那些龍華會的會眾紛分將貨郎擔子裡的東西往自己懷裡塞,果然是要除去妖氣。這些人中,原本也有樸實的百姓,但在龍華會的煽動之下,如今卻都一個個痞漢模樣。
憑著這樣的一群人,想要與華夏軍略委員會對抗……
「你們都不得好死,我要靠著這些東西養家餬口,你們卻全部搶去……你們都不得好死!」那年輕一些的貨郎突然大叫起來。
然後便是一頓痛毆,甚至有一個教徒直接給了那年輕的貨郎一刀,那貨郎倒在血泊中,倒沒有立刻死,只是啊啊地叫著,偶爾還咒罵一聲,而另一個年長的貨郎則是呼天搶地地哭了起來。
兩探子中的一個臉色有些不豫,另一個拉著他離開。在他們身後,是那群教徒猖狂的笑聲和老貨郎的哭嚎。兩探子身負重任,雖然眼睜睜看著這種慘事發生,卻實在是無能為力。
「這些畜牲,都是該死。」
「放心,會和他們算這筆賬的,他們這樣胡來,也算是幫我們的忙,很快,鄉野裡的百姓,就知道誰是他們真正的朋友,誰才是他們真正的敵人。

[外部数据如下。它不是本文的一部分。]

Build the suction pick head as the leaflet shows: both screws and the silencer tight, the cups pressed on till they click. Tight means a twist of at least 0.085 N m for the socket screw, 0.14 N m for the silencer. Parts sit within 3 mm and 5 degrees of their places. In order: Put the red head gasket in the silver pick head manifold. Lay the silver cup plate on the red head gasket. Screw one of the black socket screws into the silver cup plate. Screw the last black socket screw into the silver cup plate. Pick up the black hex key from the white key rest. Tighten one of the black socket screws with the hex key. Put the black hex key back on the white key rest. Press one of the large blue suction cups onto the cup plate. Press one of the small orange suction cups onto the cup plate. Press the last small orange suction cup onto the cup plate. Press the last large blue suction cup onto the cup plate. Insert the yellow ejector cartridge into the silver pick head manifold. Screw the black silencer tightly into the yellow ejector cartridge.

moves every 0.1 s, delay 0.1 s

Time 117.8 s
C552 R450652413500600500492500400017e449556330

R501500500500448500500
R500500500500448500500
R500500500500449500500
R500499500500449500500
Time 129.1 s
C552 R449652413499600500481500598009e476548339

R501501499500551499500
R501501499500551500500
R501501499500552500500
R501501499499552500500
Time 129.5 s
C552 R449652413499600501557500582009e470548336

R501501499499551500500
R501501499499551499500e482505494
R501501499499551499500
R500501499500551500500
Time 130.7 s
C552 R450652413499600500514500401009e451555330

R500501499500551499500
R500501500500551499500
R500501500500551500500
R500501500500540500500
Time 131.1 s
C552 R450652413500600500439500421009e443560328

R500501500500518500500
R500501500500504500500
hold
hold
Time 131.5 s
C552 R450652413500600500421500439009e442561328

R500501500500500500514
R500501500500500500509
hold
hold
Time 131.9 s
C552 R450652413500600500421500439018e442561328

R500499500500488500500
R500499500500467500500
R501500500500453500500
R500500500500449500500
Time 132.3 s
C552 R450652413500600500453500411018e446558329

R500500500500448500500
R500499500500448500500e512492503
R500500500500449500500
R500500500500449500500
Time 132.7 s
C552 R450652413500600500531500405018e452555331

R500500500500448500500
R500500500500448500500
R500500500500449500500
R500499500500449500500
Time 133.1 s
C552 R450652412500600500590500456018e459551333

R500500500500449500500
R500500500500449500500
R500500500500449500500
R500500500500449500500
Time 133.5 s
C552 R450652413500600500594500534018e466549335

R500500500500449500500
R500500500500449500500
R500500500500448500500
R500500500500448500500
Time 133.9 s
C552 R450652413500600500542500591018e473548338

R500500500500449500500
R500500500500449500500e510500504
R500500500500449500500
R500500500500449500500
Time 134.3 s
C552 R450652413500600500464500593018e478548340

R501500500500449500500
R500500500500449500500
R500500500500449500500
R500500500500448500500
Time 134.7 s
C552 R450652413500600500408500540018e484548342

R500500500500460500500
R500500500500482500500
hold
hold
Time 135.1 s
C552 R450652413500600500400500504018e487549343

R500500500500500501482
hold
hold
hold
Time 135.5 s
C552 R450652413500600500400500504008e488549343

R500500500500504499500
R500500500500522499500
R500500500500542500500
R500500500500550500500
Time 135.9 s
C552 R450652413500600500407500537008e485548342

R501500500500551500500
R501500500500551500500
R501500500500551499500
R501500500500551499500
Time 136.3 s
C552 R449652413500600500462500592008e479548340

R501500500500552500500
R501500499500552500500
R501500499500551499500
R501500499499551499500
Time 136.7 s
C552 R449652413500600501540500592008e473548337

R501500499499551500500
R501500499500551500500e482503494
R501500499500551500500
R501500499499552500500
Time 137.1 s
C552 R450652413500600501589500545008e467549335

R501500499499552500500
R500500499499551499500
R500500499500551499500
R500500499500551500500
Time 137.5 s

到那個時候,我們的工作組徹底接管鄉間時,就不會再有什麼阻力……」
兩個探子離開嘉興,很快就回到了嘉善,與混亂的嘉興不同,這裡就顯得秩序井然,雖然道路上也有人佈防巡視,但這些都是來自上海的民兵。
對付幾個邪教信眾,俞國振原本就不需要花費什麼氣力,他甚至用不著另外調動正規軍,只是動用了駐在上海的一個旅,再加上上海的一萬民兵。兩個探子很快就與華夏軍接上了頭,他們的騾子也換成了馬,沒多久,便被帶到了一處軍營。
這處軍營的規模並不大,當他們看到來見他們的人時,臉上頓時露出激動之色。
「統帥……你怎麼親自來了?」
「在上海閒著無事,便到前線來看一看,聽聞你們帶來了最新訊息,便來問問,嘉興那邊如何?」
「亂,那些教徒完全就是流寇亂匪,燒殺搶掠無惡不作,龍華會上層只會裝神弄鬼,各方人等,皆以反對華夏軍略委員會的名義,為禍鄉間。更有甚者,凡是有我們物產的,便說是沾了我們的妖氣,盡皆搜捕拷打,非得交出一筆錢財來贖,方得免死。」
「荒唐,不過是找藉口刮斂民財罷了,這夥人便是如此德性……幕後主使找出來了麼?」
「已經找到了,是五個鄉紳,但那個金福壽無意中得知,五個鄉紳身後還有一人。」說到這裡,探子聲音微微小了一點:「是孫晉。」
「孫晉?」俞國振眉頭皺起,孫晉乃是孫臨的兄長,孫臨是他撫養大的,對於他極是敬重,按理說,孫晉應該隱居於桐城,何時跑到這邊來與自己作對了?
以孫家同他的關係,孫晉這樣做,讓俞國振甚為寒心。他從未對不起孫家,孫臨這個衝動的性子,如今也給他磨礪出來,已經獨當一面,在兩廣負責民兵訓練事務。
孫晉和這件事情扯上幹聯,必然會與孫臨也有關係,這背後的事情就複雜了。
「還有什麼?」拋開孫晉的問題,俞國振又問道。
「那個姚文宇已經下令,要去無為掘統帥祖墳。」
「掘我祖墳?」
俞國振聽得這個訊息,不禁笑了起來,沒有想到,自己竟然還有這種待遇。
「看來他們是不知道,我祖墳已經被掘過幾回了麼?」
俞國振父母的墳丘,早在他南下發展時就被移到了新襄,此後張獻忠掘過他家先輩墳丘,江北三鎮與南明小朝廷或明或暗也掘過,現在連這些神棍也要掘了。